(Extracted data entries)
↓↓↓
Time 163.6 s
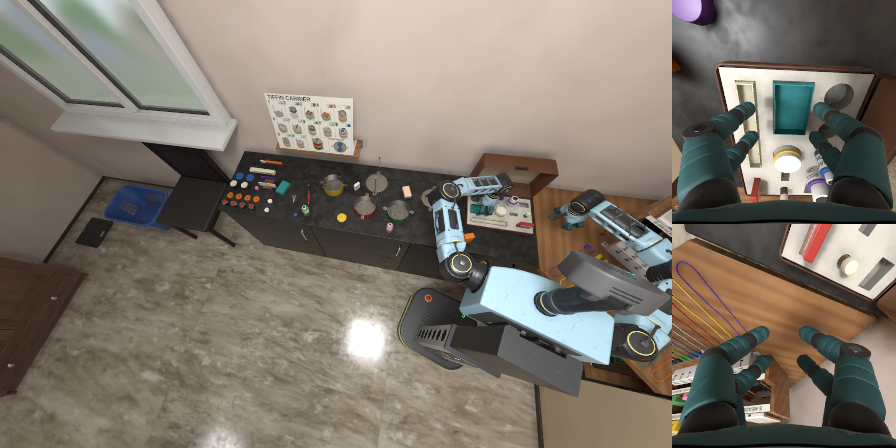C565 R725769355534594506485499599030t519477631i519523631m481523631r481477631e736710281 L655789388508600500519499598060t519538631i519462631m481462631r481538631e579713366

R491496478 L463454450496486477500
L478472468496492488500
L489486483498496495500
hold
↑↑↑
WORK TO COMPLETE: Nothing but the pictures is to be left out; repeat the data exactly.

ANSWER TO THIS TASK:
Time 163.6 s
C565 R725769355534594506485499599030t519477631i519523631m481523631r481477631e736710281 L655789388508600500519499598060t519538631i519462631m481462631r481538631e579713366

R491496478 L463454450496486477500
L478472468496492488500
L489486483498496495500
hold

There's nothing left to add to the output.